Riconosco a Diritto di critica anche la sua apertura sui più scottanti temi internazionali, che spesso in Italia sono coperti dal bla bla bla politichese…
“L’idea è esattamente quella: dire ciò che altri per eccessivo politichese non direbbero. La controindicazione è l’essere emarginati perché in Italia o ti schieri o sei scomodo. E i gruppi di potere sono tanti: gli amici della magistratura, delle banche, della destra, della sinistra, ecc..”
Però quando parla Beppe Grillo contro i giornalisti, tu ti schieri sempre con la caregoria alla quale appartieni. Vuoi spiegare ai lettori di LiberoReporter perché ce l’hai tanto con Grillo?

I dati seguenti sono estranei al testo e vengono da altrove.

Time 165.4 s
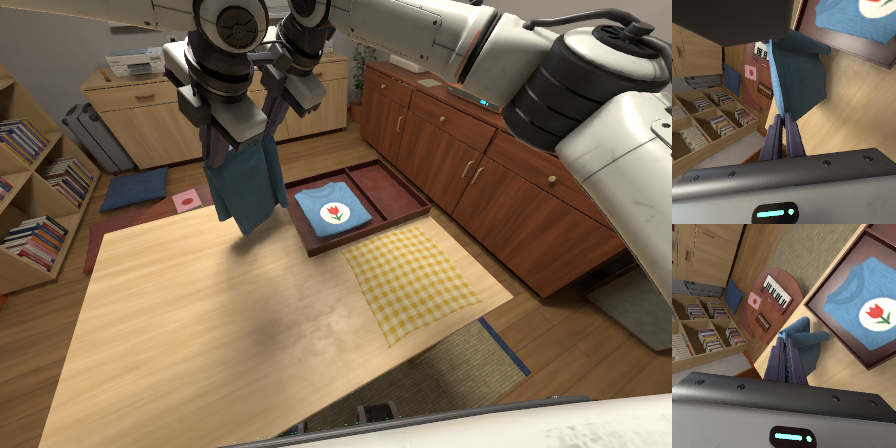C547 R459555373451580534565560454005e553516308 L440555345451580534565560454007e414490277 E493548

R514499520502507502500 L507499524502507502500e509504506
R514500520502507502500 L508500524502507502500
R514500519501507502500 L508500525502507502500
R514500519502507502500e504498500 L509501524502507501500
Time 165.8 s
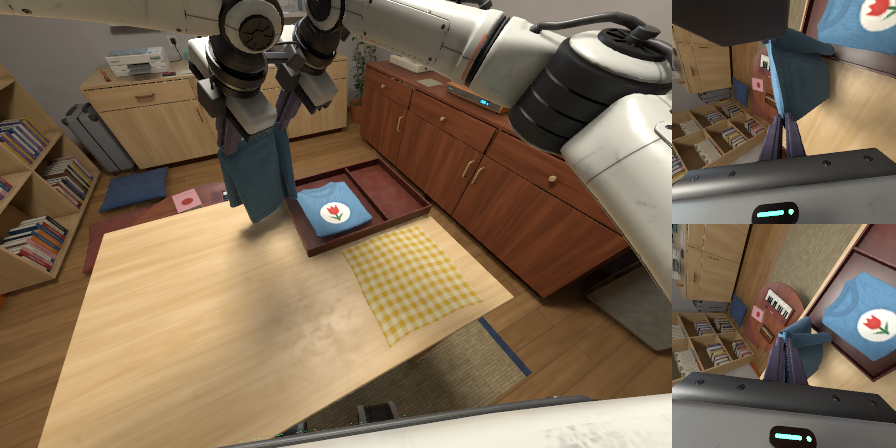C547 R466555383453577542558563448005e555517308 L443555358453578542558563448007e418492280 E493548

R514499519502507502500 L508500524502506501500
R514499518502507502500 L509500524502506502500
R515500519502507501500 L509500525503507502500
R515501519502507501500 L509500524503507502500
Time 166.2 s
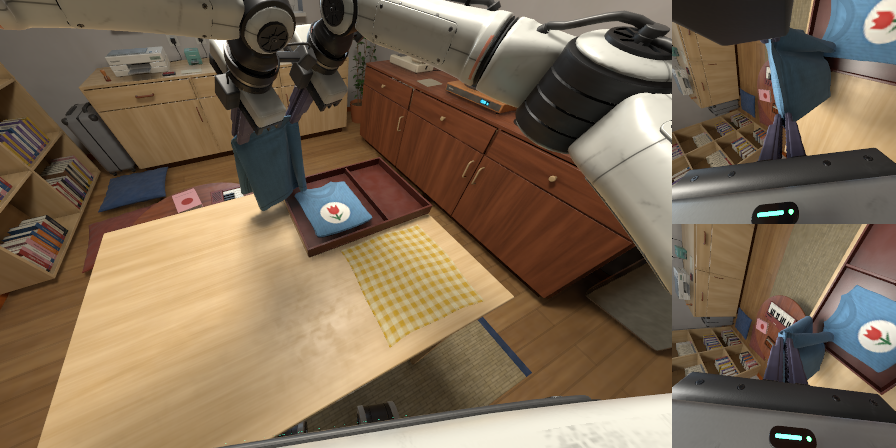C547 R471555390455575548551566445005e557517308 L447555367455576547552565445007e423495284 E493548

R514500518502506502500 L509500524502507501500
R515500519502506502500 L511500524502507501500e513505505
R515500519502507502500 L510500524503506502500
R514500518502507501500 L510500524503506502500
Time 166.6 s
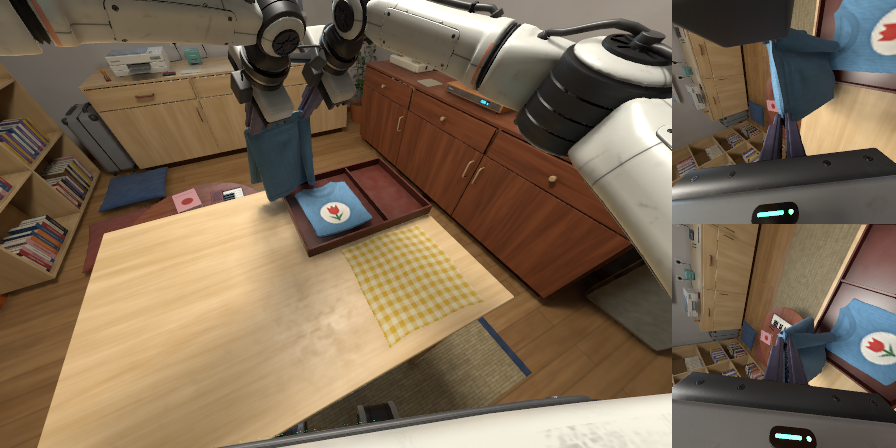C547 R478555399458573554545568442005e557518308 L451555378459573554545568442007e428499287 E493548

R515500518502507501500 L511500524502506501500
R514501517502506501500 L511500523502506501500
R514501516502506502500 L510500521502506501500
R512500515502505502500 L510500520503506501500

“Perché propone se stesso come unica fonte di informazione abbattendo tutte le altre. Questa non è democrazia. Che il sistema informativo italiano abbia pesanti difetti è evidente, ma non è auspicando la fine dell’informazione diversa da quella grillina che si aiuta e si sostiene la democrazia. Non è puntando il dito contro “il giornalista del giorno” che si migliora. Ma a Grillo questo fa comodo. Lui, con il suo blog pieno zeppo di annunci pubblicitari, spot spesso in controtendenza con quanto affermato poi dal comico…”

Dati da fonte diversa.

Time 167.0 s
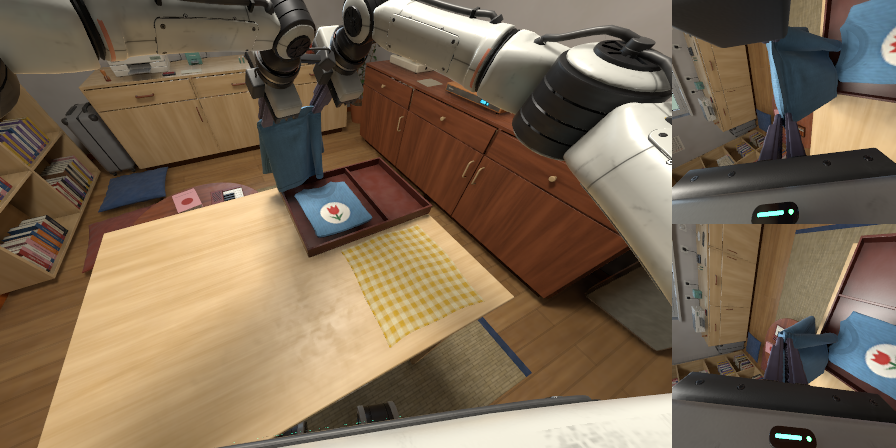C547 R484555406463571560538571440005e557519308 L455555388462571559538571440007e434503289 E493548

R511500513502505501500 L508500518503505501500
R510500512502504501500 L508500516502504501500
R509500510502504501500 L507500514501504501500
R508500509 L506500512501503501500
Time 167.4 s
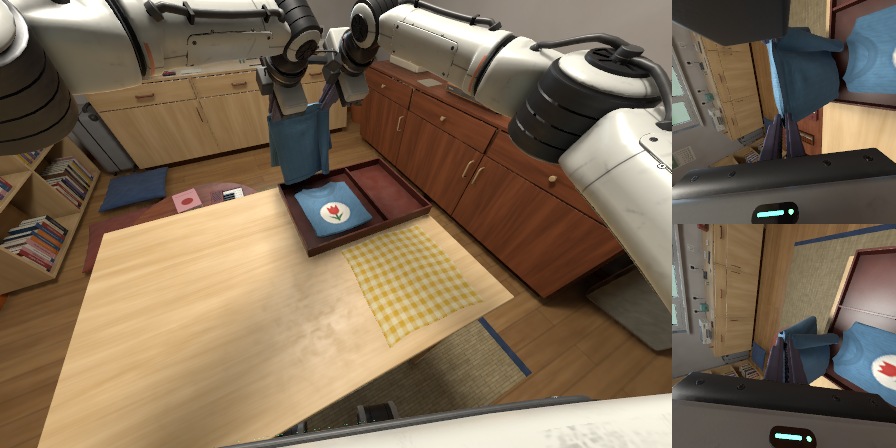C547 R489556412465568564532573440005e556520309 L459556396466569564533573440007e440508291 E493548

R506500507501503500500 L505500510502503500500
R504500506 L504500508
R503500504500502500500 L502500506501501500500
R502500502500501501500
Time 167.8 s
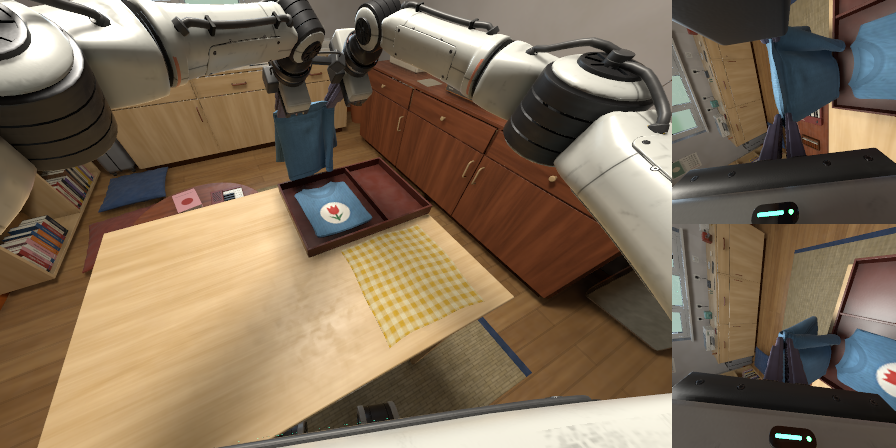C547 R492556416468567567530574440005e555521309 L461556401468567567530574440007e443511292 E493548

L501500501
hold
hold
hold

Quando penso ad un giovane giornalista del tuo valore, che, nonostante tutto, non ha lasciato la sua patria, a volte mi viene in mente quel professore universitario che consiglia al giovane protagonista de “La meglio gioventù” di andarsene all’estero, perché l’Italia ormai è un paese morto.
Che pensi della totale mancanza di una politica per l’occupazione e la valorizzazione dei giovani, nonostante tutti gli auspici a vuoto di Re Giorgio?
“L’occupazione è una tematica buona per la campagna elettorale. Così come la retorica sui giovani, sull’immigrazione e sul sociale. Tutti ne parlano ma nessuno fa mai nulla di concreto. I giovani in Italia sono abbandonati a loro stessi e lottano, giorno dopo giorno, con le difficoltà relative all’impiego lavorativo. E fin troppe sono le menti pur valide ridotte alla depressione per mancanza di attività.”
E tu perché non l’hai lasciato il tuo paese? Non dirmi che non conosci abbastanza bene l’inglese!
“Perché in fondo credo ancora nell’Italia. O forse ci ho creduto troppo a lungo e a 33 anni è troppo tardi per reinventarsi altrove.”